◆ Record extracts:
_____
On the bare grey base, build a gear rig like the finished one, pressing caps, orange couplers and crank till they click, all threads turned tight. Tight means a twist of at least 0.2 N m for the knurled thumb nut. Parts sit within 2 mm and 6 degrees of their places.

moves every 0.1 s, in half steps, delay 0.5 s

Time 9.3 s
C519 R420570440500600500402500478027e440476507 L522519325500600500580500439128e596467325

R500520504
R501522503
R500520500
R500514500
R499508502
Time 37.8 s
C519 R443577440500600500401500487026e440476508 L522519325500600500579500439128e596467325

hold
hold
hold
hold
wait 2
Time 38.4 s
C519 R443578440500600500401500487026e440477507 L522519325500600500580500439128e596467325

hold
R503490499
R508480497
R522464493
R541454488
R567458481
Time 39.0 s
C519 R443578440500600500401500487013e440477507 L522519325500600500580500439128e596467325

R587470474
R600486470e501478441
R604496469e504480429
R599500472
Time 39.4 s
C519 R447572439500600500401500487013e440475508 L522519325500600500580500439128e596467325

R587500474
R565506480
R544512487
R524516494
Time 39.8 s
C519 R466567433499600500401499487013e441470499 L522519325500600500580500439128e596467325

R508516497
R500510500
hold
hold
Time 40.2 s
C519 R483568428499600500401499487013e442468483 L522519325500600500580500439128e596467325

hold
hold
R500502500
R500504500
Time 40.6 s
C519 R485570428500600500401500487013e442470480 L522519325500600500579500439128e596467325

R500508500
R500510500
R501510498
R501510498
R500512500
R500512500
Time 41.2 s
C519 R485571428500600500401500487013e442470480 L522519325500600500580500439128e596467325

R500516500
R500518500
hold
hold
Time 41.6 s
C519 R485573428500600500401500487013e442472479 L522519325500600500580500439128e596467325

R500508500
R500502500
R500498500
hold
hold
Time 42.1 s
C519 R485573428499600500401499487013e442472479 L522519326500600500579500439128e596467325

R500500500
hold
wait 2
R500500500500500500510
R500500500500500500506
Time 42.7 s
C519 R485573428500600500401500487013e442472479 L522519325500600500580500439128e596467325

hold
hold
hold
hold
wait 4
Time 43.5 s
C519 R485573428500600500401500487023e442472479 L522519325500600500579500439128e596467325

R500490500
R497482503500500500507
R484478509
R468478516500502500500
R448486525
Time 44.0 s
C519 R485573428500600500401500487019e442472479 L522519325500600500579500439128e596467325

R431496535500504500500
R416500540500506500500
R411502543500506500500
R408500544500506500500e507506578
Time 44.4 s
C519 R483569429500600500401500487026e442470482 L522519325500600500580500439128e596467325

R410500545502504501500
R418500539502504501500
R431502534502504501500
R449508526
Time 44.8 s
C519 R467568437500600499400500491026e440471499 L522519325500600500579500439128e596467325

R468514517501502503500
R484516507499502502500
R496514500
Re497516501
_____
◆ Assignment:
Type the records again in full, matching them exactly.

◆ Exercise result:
On the bare grey base, build a gear rig like the finished one, pressing caps, orange couplers and crank till they click, all threads turned tight. Tight means a twist of at least 0.2 N m for the knurled thumb nut. Parts sit within 2 mm and 6 degrees of their places.

moves every 0.1 s, in half steps, delay 0.5 s

Time 9.3 s
C519 R420570440500600500402500478027e440476507 L522519325500600500580500439128e596467325

R500520504
R501522503
R500520500
R500514500
R499508502
Time 37.8 s
C519 R443577440500600500401500487026e440476508 L522519325500600500579500439128e596467325

hold
hold
hold
hold
wait 2
Time 38.4 s
C519 R443578440500600500401500487026e440477507 L522519325500600500580500439128e596467325

hold
R503490499
R508480497
R522464493
R541454488
R567458481
Time 39.0 s
C519 R443578440500600500401500487013e440477507 L522519325500600500580500439128e596467325

R587470474
R600486470e501478441
R604496469e504480429
R599500472
Time 39.4 s
C519 R447572439500600500401500487013e440475508 L522519325500600500580500439128e596467325

R587500474
R565506480
R544512487
R524516494
Time 39.8 s
C519 R466567433499600500401499487013e441470499 L522519325500600500580500439128e596467325

R508516497
R500510500
hold
hold
Time 40.2 s
C519 R483568428499600500401499487013e442468483 L522519325500600500580500439128e596467325

hold
hold
R500502500
R500504500
Time 40.6 s
C519 R485570428500600500401500487013e442470480 L522519325500600500579500439128e596467325

R500508500
R500510500
R501510498
R501510498
R500512500
R500512500
Time 41.2 s
C519 R485571428500600500401500487013e442470480 L522519325500600500580500439128e596467325

R500516500
R500518500
hold
hold
Time 41.6 s
C519 R485573428500600500401500487013e442472479 L522519325500600500580500439128e596467325

R500508500
R500502500
R500498500
hold
hold
Time 42.1 s
C519 R485573428499600500401499487013e442472479 L522519326500600500579500439128e596467325

R500500500
hold
wait 2
R500500500500500500510
R500500500500500500506
Time 42.7 s
C519 R485573428500600500401500487013e442472479 L522519325500600500580500439128e596467325

hold
hold
hold
hold
wait 4
Time 43.5 s
C519 R485573428500600500401500487023e442472479 L522519325500600500579500439128e596467325

R500490500
R497482503500500500507
R484478509
R468478516500502500500
R448486525
Time 44.0 s
C519 R485573428500600500401500487019e442472479 L522519325500600500579500439128e596467325

R431496535500504500500
R416500540500506500500
R411502543500506500500
R408500544500506500500e507506578
Time 44.4 s
C519 R483569429500600500401500487026e442470482 L522519325500600500580500439128e596467325

R410500545502504501500
R418500539502504501500
R431502534502504501500
R449508526
Time 44.8 s
C519 R467568437500600499400500491026e440471499 L522519325500600500579500439128e596467325

R468514517501502503500
R484516507499502502500
R496514500
Re497516501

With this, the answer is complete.